There is, for instance, no full study in any language of the role played in Soviet cinema by the man who supervised its first decade, Anatoli Lunacharsky, the People’s Commissar for Enlightenment, whose wife, Nataliya Rozenel, was a popular film actress in the 1920s and who himself scripted a number of films, including the horror hit The Bear’s Wedding in 1925. Even a close examination of his scripts and of the films made from them might well provide us with a valuable new perspective on what was expected officially from Soviet cinema in the early period, and that in turn might throw up new continuities for us to consider. Similarly very little is known of the role played by such ‘enabling’ figures from the studios as Adrian Piotrovsky or Moisei Aleinikov, or by a historian and teacher like Venyamin Vishnevsky.
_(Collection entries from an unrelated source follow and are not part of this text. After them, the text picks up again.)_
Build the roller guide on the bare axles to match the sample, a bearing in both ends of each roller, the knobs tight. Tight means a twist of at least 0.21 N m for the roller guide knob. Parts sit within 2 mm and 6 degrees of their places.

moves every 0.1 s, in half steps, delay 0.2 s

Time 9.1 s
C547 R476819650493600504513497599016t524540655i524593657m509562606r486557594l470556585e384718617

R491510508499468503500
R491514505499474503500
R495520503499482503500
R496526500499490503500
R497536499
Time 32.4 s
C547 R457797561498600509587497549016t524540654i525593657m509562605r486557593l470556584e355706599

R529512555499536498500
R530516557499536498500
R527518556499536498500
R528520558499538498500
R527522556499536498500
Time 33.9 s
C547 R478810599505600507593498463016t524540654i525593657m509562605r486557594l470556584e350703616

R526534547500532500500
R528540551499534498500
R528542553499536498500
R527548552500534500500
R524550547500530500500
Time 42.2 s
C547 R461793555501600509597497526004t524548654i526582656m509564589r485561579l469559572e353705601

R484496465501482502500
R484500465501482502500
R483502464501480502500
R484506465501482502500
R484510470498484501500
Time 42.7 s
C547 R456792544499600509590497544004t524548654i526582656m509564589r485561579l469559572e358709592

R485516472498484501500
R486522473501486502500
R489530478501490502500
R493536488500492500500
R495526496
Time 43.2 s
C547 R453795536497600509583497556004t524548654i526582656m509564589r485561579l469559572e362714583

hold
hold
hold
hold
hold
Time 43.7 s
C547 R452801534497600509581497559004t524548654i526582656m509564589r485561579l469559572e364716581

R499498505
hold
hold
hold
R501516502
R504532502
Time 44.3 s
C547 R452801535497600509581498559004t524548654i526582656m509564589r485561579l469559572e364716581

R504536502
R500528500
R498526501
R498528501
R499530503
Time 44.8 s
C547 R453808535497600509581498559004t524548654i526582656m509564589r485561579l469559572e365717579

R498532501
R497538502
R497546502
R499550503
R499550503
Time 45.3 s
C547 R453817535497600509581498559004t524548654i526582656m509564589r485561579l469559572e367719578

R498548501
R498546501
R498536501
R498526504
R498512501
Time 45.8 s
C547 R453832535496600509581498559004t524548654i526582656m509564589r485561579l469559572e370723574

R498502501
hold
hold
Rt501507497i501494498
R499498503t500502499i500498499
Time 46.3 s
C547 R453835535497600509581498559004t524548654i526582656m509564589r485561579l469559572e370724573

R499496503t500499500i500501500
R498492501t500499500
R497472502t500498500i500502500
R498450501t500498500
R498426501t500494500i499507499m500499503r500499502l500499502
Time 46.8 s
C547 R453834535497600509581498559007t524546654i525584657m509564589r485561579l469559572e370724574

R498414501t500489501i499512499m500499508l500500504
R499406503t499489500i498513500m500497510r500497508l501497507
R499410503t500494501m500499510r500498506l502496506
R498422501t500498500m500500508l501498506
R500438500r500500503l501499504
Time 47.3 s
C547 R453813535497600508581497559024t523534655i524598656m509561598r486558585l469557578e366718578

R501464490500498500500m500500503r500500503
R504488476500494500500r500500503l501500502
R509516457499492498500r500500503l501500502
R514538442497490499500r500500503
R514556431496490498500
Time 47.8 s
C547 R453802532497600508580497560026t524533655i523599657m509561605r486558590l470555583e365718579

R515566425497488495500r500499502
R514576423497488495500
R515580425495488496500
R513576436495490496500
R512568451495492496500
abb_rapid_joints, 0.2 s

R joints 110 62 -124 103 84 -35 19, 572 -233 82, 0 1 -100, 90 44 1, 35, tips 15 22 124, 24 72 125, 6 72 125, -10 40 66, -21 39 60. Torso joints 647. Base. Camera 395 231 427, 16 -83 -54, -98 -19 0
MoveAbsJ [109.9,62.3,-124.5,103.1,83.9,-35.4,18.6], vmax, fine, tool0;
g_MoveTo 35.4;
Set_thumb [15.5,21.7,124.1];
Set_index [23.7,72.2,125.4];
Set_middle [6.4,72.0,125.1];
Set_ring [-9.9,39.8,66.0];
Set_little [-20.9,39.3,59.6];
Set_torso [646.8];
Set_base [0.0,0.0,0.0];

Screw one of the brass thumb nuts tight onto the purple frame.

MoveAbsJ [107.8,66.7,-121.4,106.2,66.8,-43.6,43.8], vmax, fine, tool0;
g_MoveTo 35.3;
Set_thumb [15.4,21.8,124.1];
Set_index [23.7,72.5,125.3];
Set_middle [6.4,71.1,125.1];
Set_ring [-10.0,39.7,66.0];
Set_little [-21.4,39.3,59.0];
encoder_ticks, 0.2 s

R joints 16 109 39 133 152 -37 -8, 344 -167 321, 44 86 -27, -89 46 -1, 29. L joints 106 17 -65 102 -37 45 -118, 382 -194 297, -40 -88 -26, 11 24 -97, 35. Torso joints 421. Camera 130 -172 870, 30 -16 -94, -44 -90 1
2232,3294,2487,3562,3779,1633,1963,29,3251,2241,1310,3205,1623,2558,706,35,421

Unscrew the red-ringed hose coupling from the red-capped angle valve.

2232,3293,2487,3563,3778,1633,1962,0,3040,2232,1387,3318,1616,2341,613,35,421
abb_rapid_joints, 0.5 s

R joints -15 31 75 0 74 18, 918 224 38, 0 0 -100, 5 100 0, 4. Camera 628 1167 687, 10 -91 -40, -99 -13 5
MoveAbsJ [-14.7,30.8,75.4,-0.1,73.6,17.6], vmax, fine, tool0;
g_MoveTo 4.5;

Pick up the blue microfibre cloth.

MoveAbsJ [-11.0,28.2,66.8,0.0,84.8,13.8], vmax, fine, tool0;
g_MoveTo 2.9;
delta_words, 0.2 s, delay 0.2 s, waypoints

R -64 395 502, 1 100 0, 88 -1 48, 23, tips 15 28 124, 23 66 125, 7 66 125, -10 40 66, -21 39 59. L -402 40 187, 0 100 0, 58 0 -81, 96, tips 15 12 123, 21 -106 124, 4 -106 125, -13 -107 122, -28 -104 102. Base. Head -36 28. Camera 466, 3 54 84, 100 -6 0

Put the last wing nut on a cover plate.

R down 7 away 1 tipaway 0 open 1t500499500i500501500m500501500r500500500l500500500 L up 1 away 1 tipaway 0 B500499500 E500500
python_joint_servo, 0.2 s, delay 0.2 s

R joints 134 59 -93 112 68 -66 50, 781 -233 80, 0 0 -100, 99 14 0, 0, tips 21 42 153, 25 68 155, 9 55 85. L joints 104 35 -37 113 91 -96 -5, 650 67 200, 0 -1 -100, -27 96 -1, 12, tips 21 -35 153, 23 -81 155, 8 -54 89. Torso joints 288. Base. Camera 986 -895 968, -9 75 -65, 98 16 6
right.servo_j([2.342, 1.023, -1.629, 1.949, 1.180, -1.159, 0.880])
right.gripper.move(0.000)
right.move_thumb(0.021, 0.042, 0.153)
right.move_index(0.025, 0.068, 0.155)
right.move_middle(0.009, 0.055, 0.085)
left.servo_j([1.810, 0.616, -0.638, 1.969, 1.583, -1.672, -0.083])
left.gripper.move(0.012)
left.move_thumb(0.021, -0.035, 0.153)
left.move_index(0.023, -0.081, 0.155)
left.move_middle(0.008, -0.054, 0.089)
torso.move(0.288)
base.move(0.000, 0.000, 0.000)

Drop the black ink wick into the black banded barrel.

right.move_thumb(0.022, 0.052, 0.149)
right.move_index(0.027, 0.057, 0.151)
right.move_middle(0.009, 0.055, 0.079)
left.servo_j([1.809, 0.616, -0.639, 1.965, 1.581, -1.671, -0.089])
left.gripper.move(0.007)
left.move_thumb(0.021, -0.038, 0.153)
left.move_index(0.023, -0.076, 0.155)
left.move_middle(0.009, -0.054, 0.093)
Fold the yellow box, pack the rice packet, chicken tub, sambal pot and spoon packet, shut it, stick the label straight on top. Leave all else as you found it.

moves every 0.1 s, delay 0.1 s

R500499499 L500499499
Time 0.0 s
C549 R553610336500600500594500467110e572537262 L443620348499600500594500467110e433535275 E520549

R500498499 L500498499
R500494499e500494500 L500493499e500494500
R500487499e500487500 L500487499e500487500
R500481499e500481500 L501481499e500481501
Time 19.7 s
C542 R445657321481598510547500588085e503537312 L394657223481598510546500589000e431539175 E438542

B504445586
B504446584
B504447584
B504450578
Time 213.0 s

But cinema history cannot, of course, be merely the history of individuals: it must also be the history of the context within which those individuals were active. This has to include a consideration of the changing audience, its expectations and its reactions, and that leads us on to examine the role played by film critics and historians in the development of Soviet cinema. It also involves an examination of the relationship between that cinema and its audience and, more specifically, the reception of the films that were actually produced. Lastly, it must also include a study of the studio system and its implications and of the overall political context within which Soviet cinema has developed.
Inside the Film Factory is therefore only one step along the road, although we naturally hope that it will be a significant one. The need now is for a more concerted effort to extract more information and to make more sophisticated use of it. As the Soviet Union rejoins the world community, contact between Soviet and Western scholars proliferates. This provides us with an unparalleled opportunity to combine the methodologies that have been developed over the decades by Western scholars and critics—many originally deriving from Soviet sources—with the information that is more easily accessible to Soviet scholars in their archives and libraries. As more blank pages are filled, so others will appear: such is the nature of historical research, but collaboration in the future will bring us closer to the elusive goal of historical truth than have confrontation and all-too-frequently wilful misrepresentation—on both sides—in the past. If Inside the Film Factory and the series that it inaugurates help to promote that collaboration, they will have served their purpose.
We enter the film factory with trepidation, but not entirely without hope.